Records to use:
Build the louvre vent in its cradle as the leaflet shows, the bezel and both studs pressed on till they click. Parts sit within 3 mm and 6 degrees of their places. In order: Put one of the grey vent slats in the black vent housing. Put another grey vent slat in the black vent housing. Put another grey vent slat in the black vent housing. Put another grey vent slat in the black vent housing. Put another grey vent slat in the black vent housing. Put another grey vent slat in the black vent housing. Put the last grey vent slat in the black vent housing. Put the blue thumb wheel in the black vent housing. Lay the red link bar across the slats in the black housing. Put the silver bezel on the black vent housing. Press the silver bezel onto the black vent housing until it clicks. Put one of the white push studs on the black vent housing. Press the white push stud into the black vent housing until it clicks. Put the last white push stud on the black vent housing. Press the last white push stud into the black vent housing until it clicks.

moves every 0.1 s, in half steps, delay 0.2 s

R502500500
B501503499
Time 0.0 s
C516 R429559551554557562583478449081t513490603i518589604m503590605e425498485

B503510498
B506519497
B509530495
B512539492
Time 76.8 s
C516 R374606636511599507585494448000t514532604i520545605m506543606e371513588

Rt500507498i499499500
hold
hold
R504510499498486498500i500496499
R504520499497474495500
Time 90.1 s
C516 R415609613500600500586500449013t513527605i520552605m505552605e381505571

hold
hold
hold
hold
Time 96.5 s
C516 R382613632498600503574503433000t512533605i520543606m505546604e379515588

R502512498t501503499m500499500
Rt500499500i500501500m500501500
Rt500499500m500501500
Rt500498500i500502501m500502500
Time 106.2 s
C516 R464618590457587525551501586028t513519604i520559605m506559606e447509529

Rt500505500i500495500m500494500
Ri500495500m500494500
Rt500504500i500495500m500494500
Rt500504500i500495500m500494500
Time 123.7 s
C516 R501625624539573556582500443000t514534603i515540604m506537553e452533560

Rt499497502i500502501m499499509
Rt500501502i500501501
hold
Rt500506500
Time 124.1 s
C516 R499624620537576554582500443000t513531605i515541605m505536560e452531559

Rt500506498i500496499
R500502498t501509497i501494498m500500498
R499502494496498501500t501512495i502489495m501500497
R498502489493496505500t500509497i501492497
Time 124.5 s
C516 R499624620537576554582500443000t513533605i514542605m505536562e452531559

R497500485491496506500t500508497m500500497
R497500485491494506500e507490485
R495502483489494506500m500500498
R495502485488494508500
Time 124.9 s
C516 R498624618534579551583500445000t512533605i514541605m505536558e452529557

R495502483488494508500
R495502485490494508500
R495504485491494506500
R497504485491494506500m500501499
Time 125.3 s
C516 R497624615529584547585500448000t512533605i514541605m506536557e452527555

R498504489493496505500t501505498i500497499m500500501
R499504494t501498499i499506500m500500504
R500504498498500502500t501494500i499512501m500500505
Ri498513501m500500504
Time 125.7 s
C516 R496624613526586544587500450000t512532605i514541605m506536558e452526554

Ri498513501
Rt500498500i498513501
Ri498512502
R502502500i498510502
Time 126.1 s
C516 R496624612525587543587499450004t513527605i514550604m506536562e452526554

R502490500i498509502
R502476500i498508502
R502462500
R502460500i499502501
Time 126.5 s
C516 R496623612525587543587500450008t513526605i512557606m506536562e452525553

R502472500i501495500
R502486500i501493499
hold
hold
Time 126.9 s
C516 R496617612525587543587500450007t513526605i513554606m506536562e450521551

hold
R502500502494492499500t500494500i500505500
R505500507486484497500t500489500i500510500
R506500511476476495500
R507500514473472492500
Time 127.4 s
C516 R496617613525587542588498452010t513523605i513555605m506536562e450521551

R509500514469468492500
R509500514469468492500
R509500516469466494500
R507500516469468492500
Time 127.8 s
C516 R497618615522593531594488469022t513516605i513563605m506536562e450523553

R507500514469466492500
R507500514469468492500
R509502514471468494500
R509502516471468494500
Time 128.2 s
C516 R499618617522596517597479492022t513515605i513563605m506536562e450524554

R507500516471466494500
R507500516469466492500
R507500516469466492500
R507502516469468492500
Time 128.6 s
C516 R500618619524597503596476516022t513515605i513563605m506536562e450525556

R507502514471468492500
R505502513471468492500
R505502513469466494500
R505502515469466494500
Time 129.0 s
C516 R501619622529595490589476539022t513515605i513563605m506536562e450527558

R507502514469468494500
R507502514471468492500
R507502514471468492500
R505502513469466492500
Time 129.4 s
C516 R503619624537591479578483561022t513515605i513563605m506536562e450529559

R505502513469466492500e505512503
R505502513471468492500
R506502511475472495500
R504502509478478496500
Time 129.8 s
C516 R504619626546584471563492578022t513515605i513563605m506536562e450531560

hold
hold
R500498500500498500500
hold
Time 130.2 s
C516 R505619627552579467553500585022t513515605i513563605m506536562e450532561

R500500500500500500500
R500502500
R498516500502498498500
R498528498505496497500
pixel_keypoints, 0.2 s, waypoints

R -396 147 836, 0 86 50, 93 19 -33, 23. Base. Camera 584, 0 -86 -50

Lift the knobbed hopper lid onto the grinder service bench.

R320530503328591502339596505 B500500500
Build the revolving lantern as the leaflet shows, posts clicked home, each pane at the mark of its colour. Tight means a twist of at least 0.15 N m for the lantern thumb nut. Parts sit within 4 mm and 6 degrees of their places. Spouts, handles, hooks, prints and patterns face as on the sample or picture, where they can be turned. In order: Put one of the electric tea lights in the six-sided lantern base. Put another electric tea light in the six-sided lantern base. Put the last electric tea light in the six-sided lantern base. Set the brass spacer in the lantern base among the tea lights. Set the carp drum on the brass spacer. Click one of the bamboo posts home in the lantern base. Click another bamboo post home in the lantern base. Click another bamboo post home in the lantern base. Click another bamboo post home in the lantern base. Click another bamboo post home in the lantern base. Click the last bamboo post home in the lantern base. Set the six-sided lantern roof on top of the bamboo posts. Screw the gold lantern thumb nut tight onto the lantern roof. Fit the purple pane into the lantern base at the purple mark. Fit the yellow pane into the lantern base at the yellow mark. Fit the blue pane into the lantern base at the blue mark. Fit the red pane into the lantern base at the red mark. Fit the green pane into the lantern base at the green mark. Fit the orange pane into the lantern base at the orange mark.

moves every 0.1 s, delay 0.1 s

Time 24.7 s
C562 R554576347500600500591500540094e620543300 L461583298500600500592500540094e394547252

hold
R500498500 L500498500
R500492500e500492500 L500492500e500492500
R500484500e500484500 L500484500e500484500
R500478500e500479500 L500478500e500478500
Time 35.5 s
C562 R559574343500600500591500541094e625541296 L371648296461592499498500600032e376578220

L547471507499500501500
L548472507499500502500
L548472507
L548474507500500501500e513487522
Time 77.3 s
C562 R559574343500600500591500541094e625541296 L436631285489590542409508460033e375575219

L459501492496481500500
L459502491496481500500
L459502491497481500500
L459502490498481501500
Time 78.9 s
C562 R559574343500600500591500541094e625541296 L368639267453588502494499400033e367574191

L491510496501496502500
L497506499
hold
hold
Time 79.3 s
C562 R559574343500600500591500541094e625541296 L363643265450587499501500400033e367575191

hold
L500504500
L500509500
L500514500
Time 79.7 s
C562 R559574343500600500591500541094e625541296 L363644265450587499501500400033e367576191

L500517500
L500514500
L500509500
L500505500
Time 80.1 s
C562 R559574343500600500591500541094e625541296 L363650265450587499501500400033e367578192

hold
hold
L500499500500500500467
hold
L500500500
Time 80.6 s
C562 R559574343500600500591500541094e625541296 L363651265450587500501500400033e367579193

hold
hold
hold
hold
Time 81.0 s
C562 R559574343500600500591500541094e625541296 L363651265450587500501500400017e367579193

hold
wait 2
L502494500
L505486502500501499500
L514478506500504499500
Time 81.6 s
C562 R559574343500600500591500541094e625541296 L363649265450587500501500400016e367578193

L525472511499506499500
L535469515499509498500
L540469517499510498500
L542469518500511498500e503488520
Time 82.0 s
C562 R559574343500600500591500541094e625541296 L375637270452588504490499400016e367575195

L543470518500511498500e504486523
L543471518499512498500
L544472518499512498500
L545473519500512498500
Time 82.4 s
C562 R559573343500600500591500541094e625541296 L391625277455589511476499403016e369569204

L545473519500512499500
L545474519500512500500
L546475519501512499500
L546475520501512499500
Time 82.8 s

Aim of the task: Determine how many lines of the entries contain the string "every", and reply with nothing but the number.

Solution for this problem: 2